Often, exhibitions of ancient Egyptian artefacts divide their galleries into objects of ‘daily life’ and those associated with ‘burial and the afterlife’, despite most of the objects deriving from the excavation of burials, and the majority of these having been used in life.
The Egyptians themselves would probably have been bemused by this division; to them, death was a transition to a different state of being, where life continued.
True death only occurred following the judgement by Osiris, king of the blessed dead, when a person could be sentenced to obliteration.
© Fitzwilliam Museum, Cambridge
To some degree then, preparation for death was a bit like considering what to pack for a move abroad; many of the items used in life would be just as useful in the beyond.
Nevertheless, throughout the Pharaonic Period (3030–332 BC) – the timeframe usually covered by ‘ancient Egypt’ – certain objects specifically associated with death and the rituals necessary for continued survival, such as coffins, had to be specially produced.
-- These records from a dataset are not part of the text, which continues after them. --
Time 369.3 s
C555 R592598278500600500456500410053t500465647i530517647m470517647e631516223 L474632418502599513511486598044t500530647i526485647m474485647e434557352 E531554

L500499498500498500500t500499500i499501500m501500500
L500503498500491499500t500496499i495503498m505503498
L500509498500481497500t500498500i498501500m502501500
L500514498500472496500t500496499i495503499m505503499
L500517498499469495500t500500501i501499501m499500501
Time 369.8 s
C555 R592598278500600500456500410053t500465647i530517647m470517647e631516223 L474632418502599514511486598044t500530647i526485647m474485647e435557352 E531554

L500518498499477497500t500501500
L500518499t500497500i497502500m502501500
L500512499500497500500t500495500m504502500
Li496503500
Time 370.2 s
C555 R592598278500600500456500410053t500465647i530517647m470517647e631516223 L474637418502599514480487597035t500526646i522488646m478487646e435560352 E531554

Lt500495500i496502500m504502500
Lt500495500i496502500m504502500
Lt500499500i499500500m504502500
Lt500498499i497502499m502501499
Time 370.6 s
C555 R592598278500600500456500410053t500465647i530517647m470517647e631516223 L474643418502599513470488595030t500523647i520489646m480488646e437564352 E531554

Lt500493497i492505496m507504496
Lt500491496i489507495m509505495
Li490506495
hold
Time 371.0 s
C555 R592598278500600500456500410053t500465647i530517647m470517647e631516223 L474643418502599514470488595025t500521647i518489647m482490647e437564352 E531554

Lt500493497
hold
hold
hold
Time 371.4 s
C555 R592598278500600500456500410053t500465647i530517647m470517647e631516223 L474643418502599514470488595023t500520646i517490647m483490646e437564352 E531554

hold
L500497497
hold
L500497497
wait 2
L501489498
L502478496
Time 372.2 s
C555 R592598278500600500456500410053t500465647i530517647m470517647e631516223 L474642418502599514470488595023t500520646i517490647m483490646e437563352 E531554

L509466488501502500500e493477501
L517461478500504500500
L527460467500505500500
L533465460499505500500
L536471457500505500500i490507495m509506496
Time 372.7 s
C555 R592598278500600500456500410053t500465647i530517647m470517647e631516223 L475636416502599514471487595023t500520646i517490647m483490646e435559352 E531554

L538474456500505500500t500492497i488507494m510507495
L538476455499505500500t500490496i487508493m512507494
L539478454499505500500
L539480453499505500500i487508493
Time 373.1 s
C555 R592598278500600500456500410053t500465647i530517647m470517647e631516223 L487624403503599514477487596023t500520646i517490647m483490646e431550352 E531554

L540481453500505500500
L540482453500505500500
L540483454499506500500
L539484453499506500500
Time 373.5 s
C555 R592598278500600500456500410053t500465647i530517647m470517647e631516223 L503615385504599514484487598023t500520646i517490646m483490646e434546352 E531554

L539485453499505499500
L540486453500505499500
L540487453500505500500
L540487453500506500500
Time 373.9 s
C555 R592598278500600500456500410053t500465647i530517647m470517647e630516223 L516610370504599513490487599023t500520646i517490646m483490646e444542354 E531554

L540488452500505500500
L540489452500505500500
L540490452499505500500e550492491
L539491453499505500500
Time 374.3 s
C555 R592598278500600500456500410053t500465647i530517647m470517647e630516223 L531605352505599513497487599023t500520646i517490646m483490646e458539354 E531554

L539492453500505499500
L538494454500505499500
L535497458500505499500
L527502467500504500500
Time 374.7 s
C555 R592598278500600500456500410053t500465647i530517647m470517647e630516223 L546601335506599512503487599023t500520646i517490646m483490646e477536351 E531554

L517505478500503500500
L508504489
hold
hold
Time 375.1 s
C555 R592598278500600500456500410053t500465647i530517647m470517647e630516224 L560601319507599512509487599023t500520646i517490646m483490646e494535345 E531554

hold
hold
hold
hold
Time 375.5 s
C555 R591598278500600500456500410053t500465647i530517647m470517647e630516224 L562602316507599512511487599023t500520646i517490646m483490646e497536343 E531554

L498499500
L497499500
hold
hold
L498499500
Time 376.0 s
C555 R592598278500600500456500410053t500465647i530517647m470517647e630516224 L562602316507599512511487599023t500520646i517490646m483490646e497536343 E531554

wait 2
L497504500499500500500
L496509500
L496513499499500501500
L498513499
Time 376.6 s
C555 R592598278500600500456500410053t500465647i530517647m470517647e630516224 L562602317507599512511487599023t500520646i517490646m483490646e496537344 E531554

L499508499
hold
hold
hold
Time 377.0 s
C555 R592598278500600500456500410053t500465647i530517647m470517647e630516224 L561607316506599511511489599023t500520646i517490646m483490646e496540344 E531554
This is why today, thousands of Egyptian coffins can be found in museums across the world – they are a staple of any collection, and along with mummies, are what museum-goers expect to see. Whether box-like or anthropoid, their wooden surfaces painted with images in striking colours of unusual deities and hieroglyphs, coffins represent ancient Egypt, symbolise it, and in turn, reinforce the popular cliché that the ancient Egyptians were a civilisation obsessed with death – a cliché often countered by Egyptologists, who insist that the Egyptians dedicated so much time to preparing for death because they loved life and feared its end.